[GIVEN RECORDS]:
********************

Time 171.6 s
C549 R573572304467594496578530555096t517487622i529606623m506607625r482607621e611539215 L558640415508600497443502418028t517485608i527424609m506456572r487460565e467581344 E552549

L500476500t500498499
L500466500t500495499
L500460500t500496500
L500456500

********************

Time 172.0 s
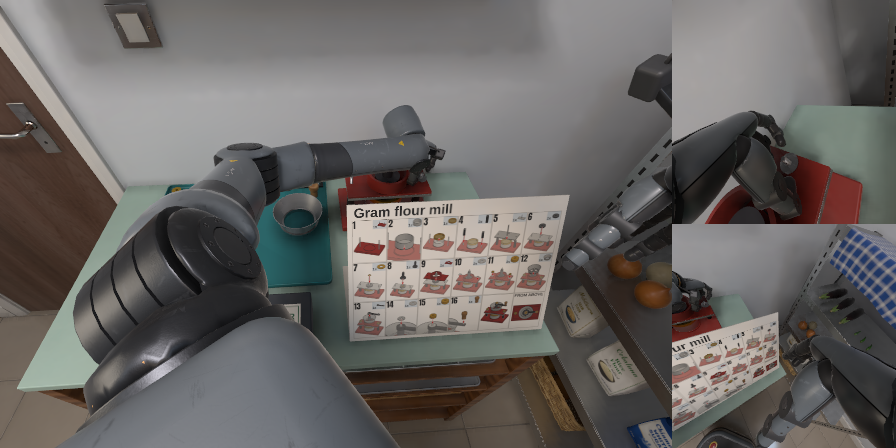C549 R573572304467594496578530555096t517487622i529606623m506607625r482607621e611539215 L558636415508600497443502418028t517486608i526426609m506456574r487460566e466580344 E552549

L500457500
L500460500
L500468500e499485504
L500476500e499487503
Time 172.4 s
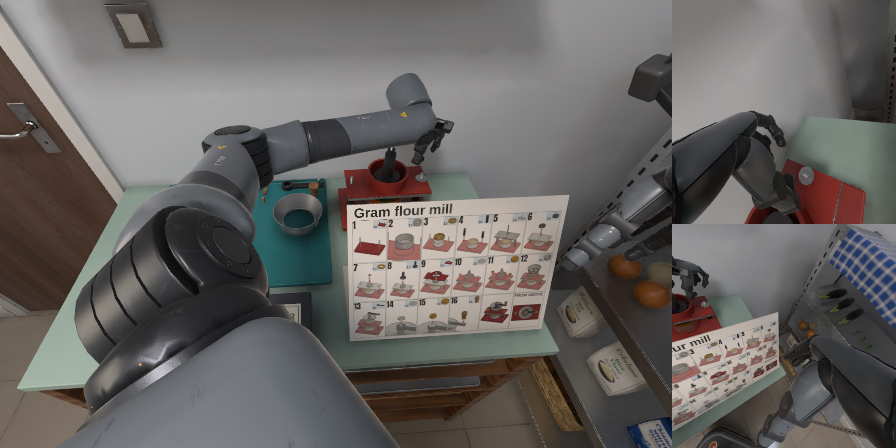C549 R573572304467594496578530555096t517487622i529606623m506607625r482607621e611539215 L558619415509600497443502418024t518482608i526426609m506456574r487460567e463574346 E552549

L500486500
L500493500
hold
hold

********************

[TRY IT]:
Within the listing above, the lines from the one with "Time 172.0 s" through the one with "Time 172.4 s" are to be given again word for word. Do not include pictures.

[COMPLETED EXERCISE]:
Time 172.0 s
C549 R573572304467594496578530555096t517487622i529606623m506607625r482607621e611539215 L558636415508600497443502418028t517486608i526426609m506456574r487460566e466580344 E552549

L500457500
L500460500
L500468500e499485504
L500476500e499487503
Time 172.4 s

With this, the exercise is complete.